De deur van mijn vertrek werd zo hard open geramd dat het slot de kamer in vloog. Houtsplinters raakten mijn hand. Karl en ik zaten rechtop in bed met overslaande harten. Er kwamen beveiligers binnen. Ik wilde wat zeggen.
‘Smoel houden!’ schreeuwde een van de beveiligers die ik nota bene gisteren nog geholpen had aan een schampschot aan zijn been. Toen de vijf beveiligers binnen waren, was mijn privévertrek al aardig vol. Greta kwam binnen en duwde beveiligers die in haar pad stonden achteloos opzij.
‘Wat heb ik jullie nu gezegd over een vreemde taal spreken hier? Alleen Engels’, zei ze met een stem die ik inmiddels wel kende, ik wist bij welke geestestoestand hij hoorde. Karl wilde wat zeggen, Greta raakte hem met haar wijsvinger aan, op zijn voorhoofd.
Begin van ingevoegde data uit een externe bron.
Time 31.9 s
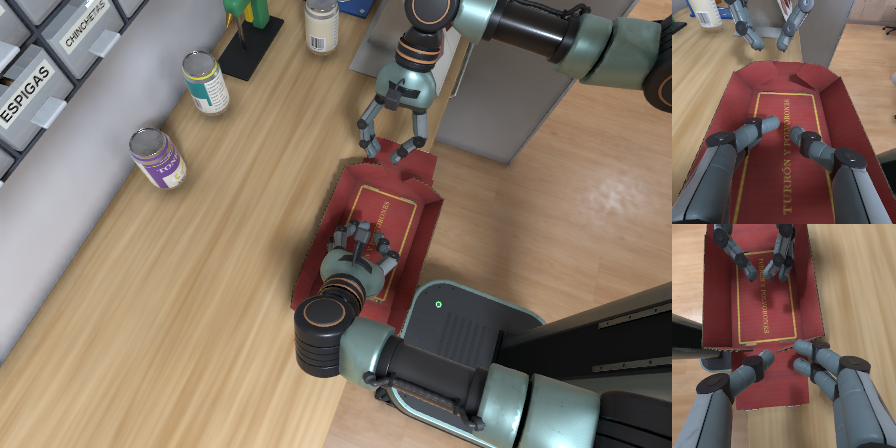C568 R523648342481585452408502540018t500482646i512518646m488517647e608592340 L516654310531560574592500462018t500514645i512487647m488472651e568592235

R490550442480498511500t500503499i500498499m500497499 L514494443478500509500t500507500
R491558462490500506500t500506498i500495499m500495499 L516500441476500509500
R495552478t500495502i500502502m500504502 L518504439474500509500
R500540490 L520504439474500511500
Hij plofte in het matras als een dood stuk vlees.
‘Kun je mij dat ook leren?’ vroeg ik achteloos. Ik voelde helemaal geen angst meer voor haar. Alsof ik wist dat ze mij nooit zou doden. Ze glimlachte alleen maar. 
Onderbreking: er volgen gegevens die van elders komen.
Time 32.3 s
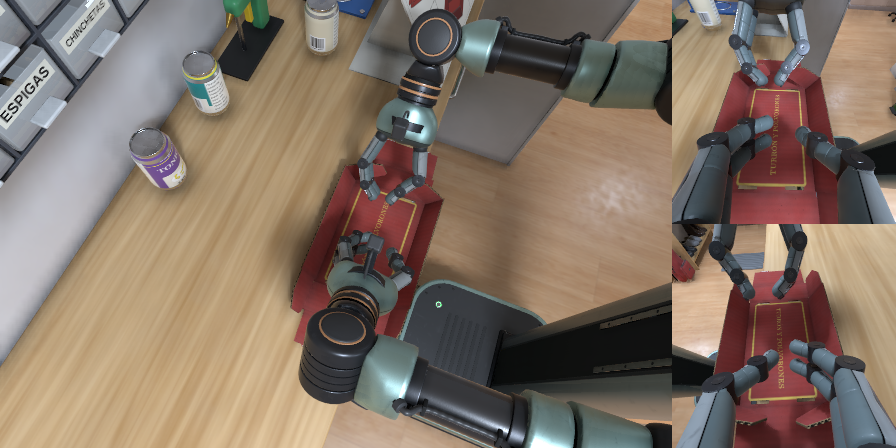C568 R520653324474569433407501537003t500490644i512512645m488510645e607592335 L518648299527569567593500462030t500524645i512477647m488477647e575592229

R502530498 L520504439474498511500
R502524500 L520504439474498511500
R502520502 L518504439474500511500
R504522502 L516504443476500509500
‘Maar waarom ben je nu zo boos? Omdat ik Nederlands spreek met Karl? Ik zou boos moeten zijn dat je mij waarschijnlijk altijd kan horen en zien. Je ontneemt mij mijn vrijheid en nu ook mijn privacy.’ 
Nu keek ze met een blik aan die ik nog niet van haar kende. Deze blik in haar ogen kende ik niet, maar ik vond hem wel angstaanjagend.
‘Neem haar mee en stop haar voorlopig in kamer zesenzestig.’ 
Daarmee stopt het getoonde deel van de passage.